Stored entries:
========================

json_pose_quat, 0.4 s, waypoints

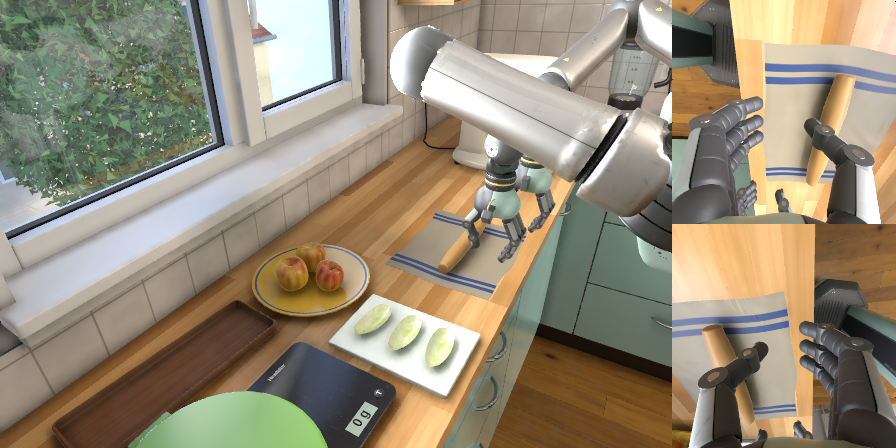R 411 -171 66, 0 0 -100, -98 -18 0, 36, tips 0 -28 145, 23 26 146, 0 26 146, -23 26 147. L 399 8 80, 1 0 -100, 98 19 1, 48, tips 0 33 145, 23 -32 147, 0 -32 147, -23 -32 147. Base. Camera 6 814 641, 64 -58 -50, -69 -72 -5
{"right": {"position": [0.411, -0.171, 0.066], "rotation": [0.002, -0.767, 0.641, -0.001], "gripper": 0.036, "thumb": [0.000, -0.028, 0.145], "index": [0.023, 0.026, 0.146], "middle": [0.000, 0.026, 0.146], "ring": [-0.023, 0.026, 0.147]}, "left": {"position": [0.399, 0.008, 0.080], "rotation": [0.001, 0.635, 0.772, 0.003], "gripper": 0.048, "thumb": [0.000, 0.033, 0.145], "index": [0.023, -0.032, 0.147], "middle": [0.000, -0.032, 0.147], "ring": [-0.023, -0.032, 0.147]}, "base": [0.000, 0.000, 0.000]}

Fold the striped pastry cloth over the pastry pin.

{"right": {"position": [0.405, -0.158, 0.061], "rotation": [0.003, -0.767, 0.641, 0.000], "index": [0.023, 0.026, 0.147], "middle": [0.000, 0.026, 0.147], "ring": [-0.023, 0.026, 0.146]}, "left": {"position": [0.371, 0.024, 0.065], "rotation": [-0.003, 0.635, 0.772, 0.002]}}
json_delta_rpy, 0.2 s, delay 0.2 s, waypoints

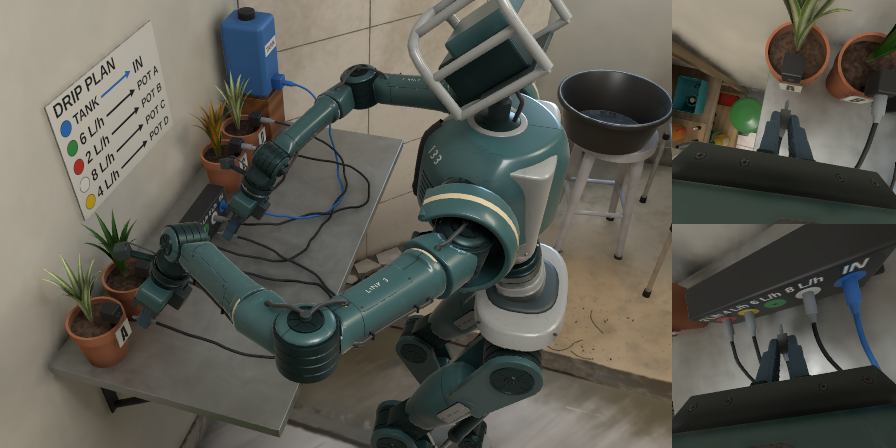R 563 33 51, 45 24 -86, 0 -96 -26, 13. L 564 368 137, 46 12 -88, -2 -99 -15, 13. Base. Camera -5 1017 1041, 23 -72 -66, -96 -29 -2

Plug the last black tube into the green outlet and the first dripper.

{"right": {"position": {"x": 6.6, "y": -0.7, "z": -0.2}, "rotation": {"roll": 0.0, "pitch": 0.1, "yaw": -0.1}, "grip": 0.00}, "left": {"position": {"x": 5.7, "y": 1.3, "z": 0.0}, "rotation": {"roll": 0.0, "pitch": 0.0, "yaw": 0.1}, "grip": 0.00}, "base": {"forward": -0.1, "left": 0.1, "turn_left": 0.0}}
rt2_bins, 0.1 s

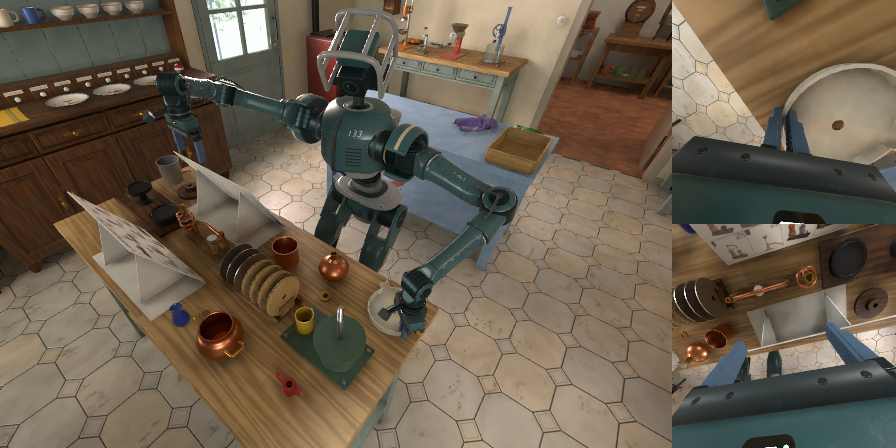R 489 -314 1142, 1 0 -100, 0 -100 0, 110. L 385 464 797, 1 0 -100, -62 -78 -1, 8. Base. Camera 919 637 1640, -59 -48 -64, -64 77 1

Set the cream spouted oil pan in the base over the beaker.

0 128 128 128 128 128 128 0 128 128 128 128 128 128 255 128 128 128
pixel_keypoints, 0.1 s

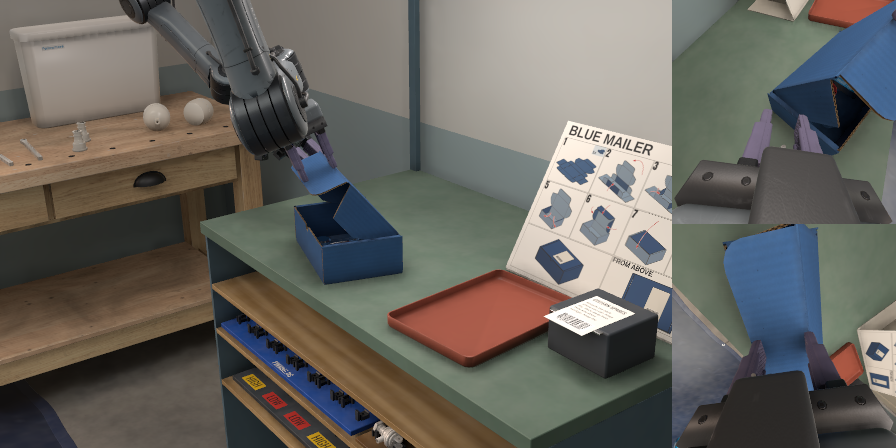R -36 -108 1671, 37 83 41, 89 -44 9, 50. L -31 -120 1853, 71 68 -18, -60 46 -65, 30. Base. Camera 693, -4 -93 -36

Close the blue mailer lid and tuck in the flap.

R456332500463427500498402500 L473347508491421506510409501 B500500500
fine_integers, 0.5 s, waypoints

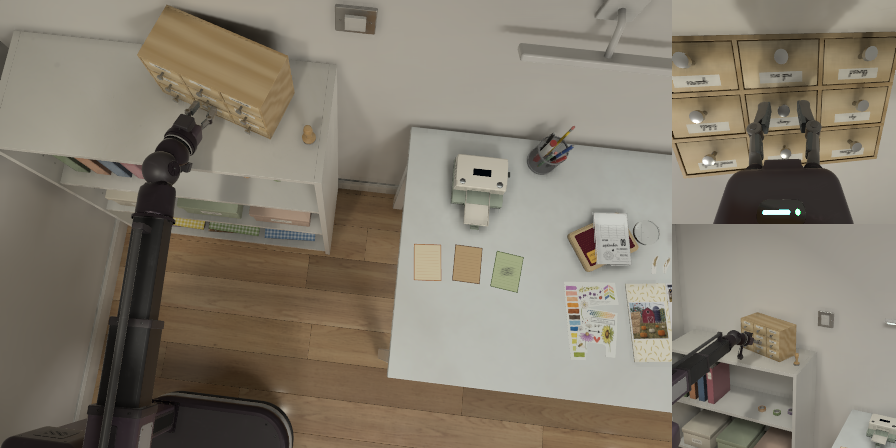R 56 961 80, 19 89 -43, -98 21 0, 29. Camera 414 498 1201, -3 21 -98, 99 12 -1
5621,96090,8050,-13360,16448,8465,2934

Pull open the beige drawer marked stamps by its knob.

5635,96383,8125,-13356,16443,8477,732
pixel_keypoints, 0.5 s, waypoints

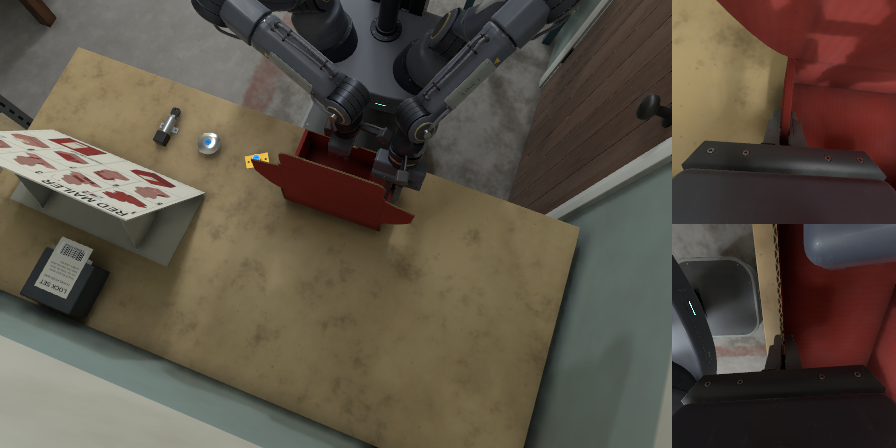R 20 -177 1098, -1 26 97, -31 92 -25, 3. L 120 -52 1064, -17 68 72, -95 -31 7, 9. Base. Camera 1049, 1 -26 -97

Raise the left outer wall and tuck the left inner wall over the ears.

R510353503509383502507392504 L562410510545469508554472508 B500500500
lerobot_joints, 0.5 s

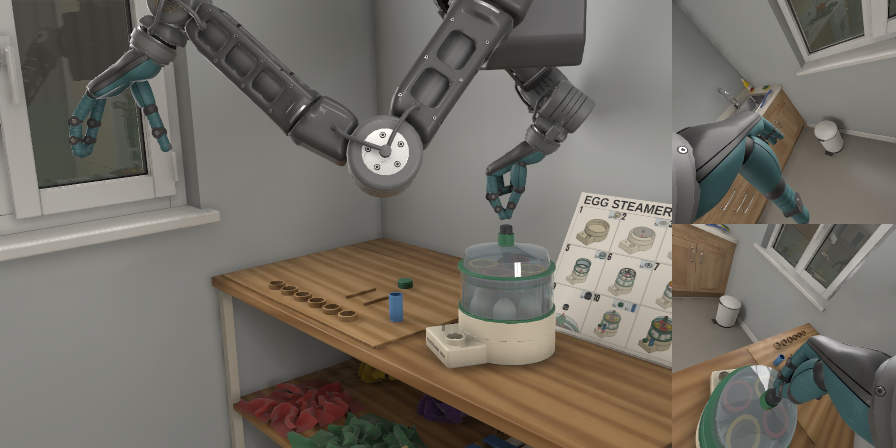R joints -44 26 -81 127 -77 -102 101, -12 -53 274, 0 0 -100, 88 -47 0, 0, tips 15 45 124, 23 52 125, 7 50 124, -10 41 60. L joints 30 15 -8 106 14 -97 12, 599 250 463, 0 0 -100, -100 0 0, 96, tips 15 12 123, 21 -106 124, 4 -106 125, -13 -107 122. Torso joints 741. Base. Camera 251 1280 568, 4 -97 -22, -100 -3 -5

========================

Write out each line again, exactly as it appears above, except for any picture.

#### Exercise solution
json_pose_quat, 0.4 s, waypoints

R 411 -171 66, 0 0 -100, -98 -18 0, 36, tips 0 -28 145, 23 26 146, 0 26 146, -23 26 147. L 399 8 80, 1 0 -100, 98 19 1, 48, tips 0 33 145, 23 -32 147, 0 -32 147, -23 -32 147. Base. Camera 6 814 641, 64 -58 -50, -69 -72 -5
{"right": {"position": [0.411, -0.171, 0.066], "rotation": [0.002, -0.767, 0.641, -0.001], "gripper": 0.036, "thumb": [0.000, -0.028, 0.145], "index": [0.023, 0.026, 0.146], "middle": [0.000, 0.026, 0.146], "ring": [-0.023, 0.026, 0.147]}, "left": {"position": [0.399, 0.008, 0.080], "rotation": [0.001, 0.635, 0.772, 0.003], "gripper": 0.048, "thumb": [0.000, 0.033, 0.145], "index": [0.023, -0.032, 0.147], "middle": [0.000, -0.032, 0.147], "ring": [-0.023, -0.032, 0.147]}, "base": [0.000, 0.000, 0.000]}

Fold the striped pastry cloth over the pastry pin.

{"right": {"position": [0.405, -0.158, 0.061], "rotation": [0.003, -0.767, 0.641, 0.000], "index": [0.023, 0.026, 0.147], "middle": [0.000, 0.026, 0.147], "ring": [-0.023, 0.026, 0.146]}, "left": {"position": [0.371, 0.024, 0.065], "rotation": [-0.003, 0.635, 0.772, 0.002]}}
json_delta_rpy, 0.2 s, delay 0.2 s, waypoints

R 563 33 51, 45 24 -86, 0 -96 -26, 13. L 564 368 137, 46 12 -88, -2 -99 -15, 13. Base. Camera -5 1017 1041, 23 -72 -66, -96 -29 -2

Plug the last black tube into the green outlet and the first dripper.

{"right": {"position": {"x": 6.6, "y": -0.7, "z": -0.2}, "rotation": {"roll": 0.0, "pitch": 0.1, "yaw": -0.1}, "grip": 0.00}, "left": {"position": {"x": 5.7, "y": 1.3, "z": 0.0}, "rotation": {"roll": 0.0, "pitch": 0.0, "yaw": 0.1}, "grip": 0.00}, "base": {"forward": -0.1, "left": 0.1, "turn_left": 0.0}}
rt2_bins, 0.1 s

R 489 -314 1142, 1 0 -100, 0 -100 0, 110. L 385 464 797, 1 0 -100, -62 -78 -1, 8. Base. Camera 919 637 1640, -59 -48 -64, -64 77 1

Set the cream spouted oil pan in the base over the beaker.

0 128 128 128 128 128 128 0 128 128 128 128 128 128 255 128 128 128
pixel_keypoints, 0.1 s

R -36 -108 1671, 37 83 41, 89 -44 9, 50. L -31 -120 1853, 71 68 -18, -60 46 -65, 30. Base. Camera 693, -4 -93 -36

Close the blue mailer lid and tuck in the flap.

R456332500463427500498402500 L473347508491421506510409501 B500500500
fine_integers, 0.5 s, waypoints

R 56 961 80, 19 89 -43, -98 21 0, 29. Camera 414 498 1201, -3 21 -98, 99 12 -1
5621,96090,8050,-13360,16448,8465,2934

Pull open the beige drawer marked stamps by its knob.

5635,96383,8125,-13356,16443,8477,732
pixel_keypoints, 0.5 s, waypoints

R 20 -177 1098, -1 26 97, -31 92 -25, 3. L 120 -52 1064, -17 68 72, -95 -31 7, 9. Base. Camera 1049, 1 -26 -97

Raise the left outer wall and tuck the left inner wall over the ears.

R510353503509383502507392504 L562410510545469508554472508 B500500500
lerobot_joints, 0.5 s

R joints -44 26 -81 127 -77 -102 101, -12 -53 274, 0 0 -100, 88 -47 0, 0, tips 15 45 124, 23 52 125, 7 50 124, -10 41 60. L joints 30 15 -8 106 14 -97 12, 599 250 463, 0 0 -100, -100 0 0, 96, tips 15 12 123, 21 -106 124, 4 -106 125, -13 -107 122. Torso joints 741. Base. Camera 251 1280 568, 4 -97 -22, -100 -3 -5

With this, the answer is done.